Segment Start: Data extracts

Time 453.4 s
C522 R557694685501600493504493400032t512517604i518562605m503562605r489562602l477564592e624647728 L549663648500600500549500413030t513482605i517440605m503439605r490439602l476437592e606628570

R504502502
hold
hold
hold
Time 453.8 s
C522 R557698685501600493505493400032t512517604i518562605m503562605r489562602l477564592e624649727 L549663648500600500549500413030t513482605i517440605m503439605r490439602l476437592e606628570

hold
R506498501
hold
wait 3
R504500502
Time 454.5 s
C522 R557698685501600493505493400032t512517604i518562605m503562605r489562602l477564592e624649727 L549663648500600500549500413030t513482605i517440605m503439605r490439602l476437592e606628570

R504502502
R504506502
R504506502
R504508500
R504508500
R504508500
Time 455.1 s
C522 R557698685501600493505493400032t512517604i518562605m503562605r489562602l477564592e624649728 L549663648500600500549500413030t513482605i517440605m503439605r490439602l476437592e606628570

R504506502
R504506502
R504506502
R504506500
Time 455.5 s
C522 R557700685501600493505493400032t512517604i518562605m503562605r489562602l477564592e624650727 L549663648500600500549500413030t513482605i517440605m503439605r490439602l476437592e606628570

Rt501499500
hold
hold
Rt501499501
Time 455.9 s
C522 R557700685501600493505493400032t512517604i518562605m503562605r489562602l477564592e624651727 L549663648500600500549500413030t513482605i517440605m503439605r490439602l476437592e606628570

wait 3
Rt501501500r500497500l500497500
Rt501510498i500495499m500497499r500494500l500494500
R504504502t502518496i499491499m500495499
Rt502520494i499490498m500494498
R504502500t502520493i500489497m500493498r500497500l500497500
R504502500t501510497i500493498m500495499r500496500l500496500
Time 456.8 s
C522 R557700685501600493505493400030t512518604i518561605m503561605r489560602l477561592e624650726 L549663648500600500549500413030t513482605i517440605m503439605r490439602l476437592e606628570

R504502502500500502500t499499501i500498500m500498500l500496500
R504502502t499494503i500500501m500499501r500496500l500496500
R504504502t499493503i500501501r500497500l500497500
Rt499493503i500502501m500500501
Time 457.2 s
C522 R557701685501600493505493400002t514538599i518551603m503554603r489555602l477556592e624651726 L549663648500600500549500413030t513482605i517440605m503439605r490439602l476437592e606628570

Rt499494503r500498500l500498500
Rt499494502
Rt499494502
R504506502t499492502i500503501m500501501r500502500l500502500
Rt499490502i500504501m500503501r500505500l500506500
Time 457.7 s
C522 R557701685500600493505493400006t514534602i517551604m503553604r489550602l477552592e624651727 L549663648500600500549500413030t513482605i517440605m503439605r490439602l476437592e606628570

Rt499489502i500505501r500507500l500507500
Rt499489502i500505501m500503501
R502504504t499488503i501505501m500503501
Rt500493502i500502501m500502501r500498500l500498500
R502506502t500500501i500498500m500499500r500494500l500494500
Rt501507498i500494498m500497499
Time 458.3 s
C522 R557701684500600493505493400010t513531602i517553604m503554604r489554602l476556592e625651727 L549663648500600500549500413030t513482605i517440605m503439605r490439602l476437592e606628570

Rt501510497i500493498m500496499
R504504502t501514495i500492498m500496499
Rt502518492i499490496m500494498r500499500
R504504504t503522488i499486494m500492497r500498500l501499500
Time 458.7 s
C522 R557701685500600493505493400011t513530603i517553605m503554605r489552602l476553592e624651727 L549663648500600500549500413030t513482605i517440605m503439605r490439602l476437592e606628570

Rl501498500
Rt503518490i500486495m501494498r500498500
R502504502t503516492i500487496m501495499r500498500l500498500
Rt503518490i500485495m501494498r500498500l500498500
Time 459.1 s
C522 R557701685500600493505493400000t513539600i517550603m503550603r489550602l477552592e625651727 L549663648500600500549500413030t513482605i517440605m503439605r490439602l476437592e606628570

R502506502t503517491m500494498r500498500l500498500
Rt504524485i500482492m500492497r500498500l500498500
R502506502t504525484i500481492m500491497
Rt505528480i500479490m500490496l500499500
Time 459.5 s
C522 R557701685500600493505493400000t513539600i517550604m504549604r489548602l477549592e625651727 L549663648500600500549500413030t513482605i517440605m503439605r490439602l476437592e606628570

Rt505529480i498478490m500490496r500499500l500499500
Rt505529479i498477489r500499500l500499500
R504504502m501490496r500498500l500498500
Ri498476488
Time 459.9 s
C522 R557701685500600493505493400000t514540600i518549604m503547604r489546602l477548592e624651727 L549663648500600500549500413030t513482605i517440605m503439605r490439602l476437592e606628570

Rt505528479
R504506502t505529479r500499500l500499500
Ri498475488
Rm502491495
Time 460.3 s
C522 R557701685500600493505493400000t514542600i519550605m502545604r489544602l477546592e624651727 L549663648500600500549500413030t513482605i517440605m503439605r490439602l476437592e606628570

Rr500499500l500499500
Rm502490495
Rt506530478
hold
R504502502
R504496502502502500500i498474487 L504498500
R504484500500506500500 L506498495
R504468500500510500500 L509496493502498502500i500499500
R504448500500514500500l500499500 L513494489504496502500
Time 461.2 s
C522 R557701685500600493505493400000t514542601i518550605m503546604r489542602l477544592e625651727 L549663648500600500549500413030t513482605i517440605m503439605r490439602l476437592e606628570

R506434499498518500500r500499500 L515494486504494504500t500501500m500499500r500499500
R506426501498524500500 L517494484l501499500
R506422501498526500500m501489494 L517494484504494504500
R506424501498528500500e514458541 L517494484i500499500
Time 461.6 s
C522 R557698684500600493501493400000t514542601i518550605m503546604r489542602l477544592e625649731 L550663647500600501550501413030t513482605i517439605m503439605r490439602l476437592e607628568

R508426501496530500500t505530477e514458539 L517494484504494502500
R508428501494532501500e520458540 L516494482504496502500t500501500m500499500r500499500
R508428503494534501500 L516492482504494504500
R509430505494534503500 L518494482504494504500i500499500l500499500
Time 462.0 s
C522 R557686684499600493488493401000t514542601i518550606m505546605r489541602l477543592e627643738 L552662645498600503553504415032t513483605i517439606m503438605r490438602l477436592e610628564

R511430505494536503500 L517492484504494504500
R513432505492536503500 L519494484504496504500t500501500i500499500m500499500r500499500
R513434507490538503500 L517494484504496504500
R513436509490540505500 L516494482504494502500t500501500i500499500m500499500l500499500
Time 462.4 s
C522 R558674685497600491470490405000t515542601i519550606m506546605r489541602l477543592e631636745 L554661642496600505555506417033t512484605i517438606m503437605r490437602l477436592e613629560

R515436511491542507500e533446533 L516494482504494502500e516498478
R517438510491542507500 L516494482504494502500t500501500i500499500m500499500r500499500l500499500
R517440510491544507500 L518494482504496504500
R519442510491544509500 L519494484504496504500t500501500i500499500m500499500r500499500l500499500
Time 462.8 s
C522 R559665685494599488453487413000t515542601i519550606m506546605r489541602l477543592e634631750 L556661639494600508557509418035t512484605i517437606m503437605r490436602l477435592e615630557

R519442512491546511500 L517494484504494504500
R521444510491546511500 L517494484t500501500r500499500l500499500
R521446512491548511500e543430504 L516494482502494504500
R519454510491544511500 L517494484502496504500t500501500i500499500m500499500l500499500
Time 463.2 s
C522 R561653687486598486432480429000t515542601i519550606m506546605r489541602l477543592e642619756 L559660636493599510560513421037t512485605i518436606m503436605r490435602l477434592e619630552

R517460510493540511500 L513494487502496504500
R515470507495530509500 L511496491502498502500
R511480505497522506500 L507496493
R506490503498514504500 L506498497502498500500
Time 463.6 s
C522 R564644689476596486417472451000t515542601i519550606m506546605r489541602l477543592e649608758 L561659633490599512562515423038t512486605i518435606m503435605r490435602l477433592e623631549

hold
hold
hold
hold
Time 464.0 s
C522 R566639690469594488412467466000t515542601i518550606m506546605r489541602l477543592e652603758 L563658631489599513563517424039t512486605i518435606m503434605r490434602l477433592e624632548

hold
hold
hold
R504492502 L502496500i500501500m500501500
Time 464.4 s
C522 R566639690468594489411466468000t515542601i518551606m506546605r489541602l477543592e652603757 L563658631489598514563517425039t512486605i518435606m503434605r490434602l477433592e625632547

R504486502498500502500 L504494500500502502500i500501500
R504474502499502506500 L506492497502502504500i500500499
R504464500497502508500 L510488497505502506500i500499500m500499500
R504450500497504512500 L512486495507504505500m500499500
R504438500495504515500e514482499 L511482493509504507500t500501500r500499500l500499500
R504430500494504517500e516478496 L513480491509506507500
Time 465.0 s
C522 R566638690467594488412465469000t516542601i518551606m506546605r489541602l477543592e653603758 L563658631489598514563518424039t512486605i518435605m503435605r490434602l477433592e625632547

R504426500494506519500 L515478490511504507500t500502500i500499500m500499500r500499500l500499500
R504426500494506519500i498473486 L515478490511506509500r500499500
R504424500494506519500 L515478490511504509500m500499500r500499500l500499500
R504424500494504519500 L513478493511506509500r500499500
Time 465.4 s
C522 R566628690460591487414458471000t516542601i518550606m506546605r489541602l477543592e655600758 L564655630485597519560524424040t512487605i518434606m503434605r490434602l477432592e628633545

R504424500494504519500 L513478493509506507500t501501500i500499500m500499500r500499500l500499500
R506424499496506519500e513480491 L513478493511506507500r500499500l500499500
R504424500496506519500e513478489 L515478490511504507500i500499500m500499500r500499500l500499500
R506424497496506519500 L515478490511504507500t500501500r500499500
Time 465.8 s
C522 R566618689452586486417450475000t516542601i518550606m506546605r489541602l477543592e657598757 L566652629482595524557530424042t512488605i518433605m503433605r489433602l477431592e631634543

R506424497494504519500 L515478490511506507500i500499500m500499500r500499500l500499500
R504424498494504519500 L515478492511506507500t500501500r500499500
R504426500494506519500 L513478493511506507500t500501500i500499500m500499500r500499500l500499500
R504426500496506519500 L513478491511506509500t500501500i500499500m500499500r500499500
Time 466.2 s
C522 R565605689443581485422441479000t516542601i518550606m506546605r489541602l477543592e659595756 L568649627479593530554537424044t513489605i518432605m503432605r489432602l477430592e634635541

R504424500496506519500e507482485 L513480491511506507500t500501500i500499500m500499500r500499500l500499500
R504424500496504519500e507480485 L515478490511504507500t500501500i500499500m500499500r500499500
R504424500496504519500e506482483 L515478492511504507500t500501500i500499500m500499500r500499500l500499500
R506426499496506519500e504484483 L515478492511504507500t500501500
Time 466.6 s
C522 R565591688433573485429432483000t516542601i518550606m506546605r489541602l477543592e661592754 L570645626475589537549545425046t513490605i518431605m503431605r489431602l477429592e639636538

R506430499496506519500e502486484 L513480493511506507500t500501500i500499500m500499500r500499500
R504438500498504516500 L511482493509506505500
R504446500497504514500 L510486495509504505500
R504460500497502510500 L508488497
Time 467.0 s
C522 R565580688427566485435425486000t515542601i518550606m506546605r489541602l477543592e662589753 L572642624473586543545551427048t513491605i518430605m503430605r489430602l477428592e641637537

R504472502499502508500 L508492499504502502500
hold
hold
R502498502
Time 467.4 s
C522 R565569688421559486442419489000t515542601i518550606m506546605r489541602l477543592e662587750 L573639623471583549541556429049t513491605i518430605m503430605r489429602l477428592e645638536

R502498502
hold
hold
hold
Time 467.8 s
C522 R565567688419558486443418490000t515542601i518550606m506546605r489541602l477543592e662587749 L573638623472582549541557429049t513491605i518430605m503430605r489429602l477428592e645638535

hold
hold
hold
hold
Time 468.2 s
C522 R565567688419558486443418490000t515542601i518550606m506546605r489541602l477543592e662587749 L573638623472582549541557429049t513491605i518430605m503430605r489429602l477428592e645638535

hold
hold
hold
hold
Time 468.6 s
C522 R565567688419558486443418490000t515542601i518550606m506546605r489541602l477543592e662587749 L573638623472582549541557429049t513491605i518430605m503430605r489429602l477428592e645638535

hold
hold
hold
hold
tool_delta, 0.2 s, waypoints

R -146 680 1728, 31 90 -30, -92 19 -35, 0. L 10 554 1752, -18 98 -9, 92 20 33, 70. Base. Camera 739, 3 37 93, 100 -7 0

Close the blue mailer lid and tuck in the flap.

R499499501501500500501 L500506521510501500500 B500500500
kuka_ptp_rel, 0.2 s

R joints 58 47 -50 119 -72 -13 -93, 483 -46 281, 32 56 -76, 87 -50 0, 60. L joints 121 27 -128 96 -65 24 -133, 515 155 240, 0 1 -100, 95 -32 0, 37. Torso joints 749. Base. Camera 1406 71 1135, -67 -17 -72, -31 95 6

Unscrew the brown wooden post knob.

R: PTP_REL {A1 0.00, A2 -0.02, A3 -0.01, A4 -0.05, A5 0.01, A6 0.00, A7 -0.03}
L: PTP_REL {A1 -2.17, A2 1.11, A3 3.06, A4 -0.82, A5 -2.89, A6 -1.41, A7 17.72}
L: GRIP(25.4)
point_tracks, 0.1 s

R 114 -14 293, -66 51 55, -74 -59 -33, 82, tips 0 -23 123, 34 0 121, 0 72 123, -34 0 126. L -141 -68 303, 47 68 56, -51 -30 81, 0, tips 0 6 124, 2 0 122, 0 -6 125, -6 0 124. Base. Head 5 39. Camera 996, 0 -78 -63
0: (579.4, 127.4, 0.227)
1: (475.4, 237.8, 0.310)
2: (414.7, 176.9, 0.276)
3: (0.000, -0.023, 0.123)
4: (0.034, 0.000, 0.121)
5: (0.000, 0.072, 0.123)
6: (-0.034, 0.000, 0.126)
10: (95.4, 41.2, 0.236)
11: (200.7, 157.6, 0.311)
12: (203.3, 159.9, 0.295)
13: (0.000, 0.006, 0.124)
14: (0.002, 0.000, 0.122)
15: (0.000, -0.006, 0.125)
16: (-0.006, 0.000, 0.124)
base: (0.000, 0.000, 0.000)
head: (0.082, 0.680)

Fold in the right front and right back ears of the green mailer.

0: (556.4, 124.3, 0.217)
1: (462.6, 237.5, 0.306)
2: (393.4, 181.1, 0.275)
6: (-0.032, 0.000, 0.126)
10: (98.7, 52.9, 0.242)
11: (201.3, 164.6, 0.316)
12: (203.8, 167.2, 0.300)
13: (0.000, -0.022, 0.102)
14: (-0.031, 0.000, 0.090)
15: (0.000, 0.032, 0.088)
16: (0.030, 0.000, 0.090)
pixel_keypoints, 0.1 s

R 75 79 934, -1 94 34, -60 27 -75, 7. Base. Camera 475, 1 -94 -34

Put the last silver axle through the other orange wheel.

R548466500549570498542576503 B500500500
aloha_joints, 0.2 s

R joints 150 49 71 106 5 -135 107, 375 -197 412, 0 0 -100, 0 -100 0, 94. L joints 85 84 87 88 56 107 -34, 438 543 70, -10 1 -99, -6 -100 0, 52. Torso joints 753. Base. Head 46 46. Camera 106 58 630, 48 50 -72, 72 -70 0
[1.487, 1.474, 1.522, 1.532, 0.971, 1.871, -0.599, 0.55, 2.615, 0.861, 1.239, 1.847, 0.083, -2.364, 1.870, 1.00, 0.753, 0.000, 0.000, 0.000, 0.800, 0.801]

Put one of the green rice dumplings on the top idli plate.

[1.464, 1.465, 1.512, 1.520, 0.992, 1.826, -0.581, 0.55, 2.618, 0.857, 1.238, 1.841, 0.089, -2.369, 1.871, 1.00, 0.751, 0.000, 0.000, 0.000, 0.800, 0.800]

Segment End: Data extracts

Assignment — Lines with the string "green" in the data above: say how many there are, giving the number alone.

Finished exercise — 2